An extra option has also been added to erl_call :

-address P: Sets the address and/or port to connect to the running Erlang node. This removes the need to look up the remote node or to even specify its name when running erl_call.
-R: Tells erl_call to use a dynamic random name for the hidden node it starts.

As of OTP 23.1+ the relx generated release script uses erl_call instead of the custom escript nodetool when the commands rpc and eval are used to run code on a running node.

These options are used automatically by the release shell script when starting a node, opening a remote shell or interacting with the running node through rpc and eval. The only change you as a user must make to run your release without epmd is to set the OS environment variable ERL_DIST_PORT.

When ERL_DIST_PORT is set in the environment the option to not start EPMD (-start_epmd false) is added to the erl arguments automatically, along with -erl_epmd_port ${ERL_DIST_PORT}. The ERL_DIST_PORT is also used by erl_call with -address ${ERL_DIST_PORT}.

epmdlessless is an example project that comes with a docker-compose.yml setup that makes it simple to play with these new features.

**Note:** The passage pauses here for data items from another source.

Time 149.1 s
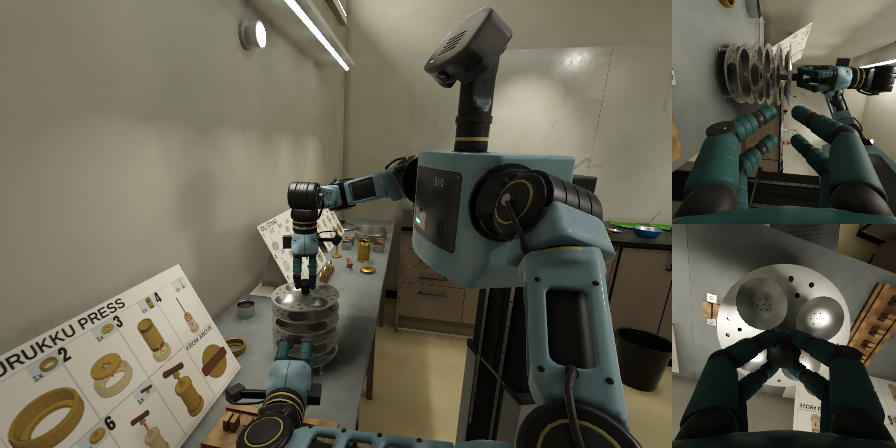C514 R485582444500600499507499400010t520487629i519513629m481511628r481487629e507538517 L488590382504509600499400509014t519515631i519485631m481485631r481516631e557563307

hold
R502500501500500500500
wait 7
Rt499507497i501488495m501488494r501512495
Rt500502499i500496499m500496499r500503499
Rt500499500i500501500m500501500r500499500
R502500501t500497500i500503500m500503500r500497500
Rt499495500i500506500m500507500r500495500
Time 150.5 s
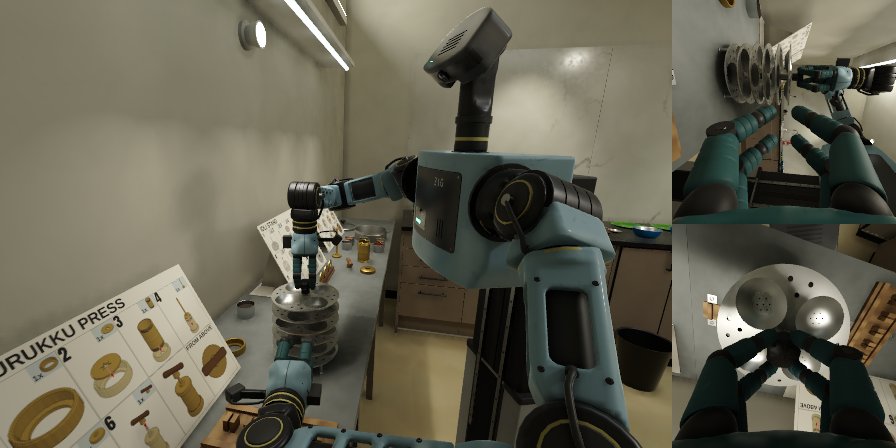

Note that no changes are required to vm.args.src to disable EPMD or set a port to use, the only configuration done is through the environment variable ERL_DIST_PORT in docker-compose.yml:

    ...
    environment:
      - ERL_DIST_PORT=8001
    ...

Note that each node must listen on the same port because setting -erl_epmd_port P tells Erlang both what port to listen on and what port to use when connecting to other nodes.

After cloning the repo, build the Docker image and start 3 nodes (node_a, node_b, node_c):

$ docker-compose up

Then, use docker exec to open a remote shell on node_a and connect to node_b (be sure to disconnect from the remote shell with Ctrl-g followed by q, if you use q(). it will shutdown the remote node):

$ docker exec -ti node_a bin/epmdlessless remote_console
Erlang/OTP 23 [erts-11.1.3] [source] [64-bit] [smp:8:8] [ds:8:8:10] [async-threads:1] [hipe]

Eshell V11.1.3  (abort with ^G)
(epmdlessless@node_a)1> net_kernel:connect_node(epmdlessless@node_b).
true
(epmdlessless@node_a)2> erlang:nodes().
[epmdlessless@node_b]
(epmdlessless@node_a)3> 
User switch command
 --> q

Do the same on node_c and also connect to node_b and you’ll see the full mesh is created with node_a:

$ docker exec -ti node_c bin/epmdlessless remote_console
Erlang/OTP 23 [erts-11.1.3] [source] [64-bit] [smp:8:8] [ds:8:8:10] [async-threads:1] [hipe]

Eshell V11.1.3  (abort with ^G)
(epmdlessless@node_c)1> net_kernel:connect_node(epmdlessless@node_b).
true
(epmdlessless@node_c)2> erlang:nodes().
[epmdlessless@node_b,epmdlessless@node_a]
(epmdlessless@node_c)3> 
User switch command
 --> q

Test the rpc command by running erlang:nodes() on node_b:

$ docker exec -ti node_b bin/epmdlessless rpc erlang nodes
[epmdlessless@node_a, epmdlessless@node_c]

Lastly, you can verify that none of the commands caused EPMD to be run:

$ docker exec -ti node_b erts-11.1.3/bin/epmd -names
epmd: Cannot connect to local epmd

Separate Ports: Where epmdless is Still Needed

It is important to note that this requires every node to listen on the same port, which requires every node to have its own IP. If this isn’t an option, or for whatever reason you need to use separate ports for nodes, then epmdless is an option to replace EPMD and track the node to port mapping. But if you are running with containers in an environment like Kubernetes you can now keep EPMD from running in each container by simply upgrading Erlang and Rebar3, and setting the ERL_DIST_PORT environment variable.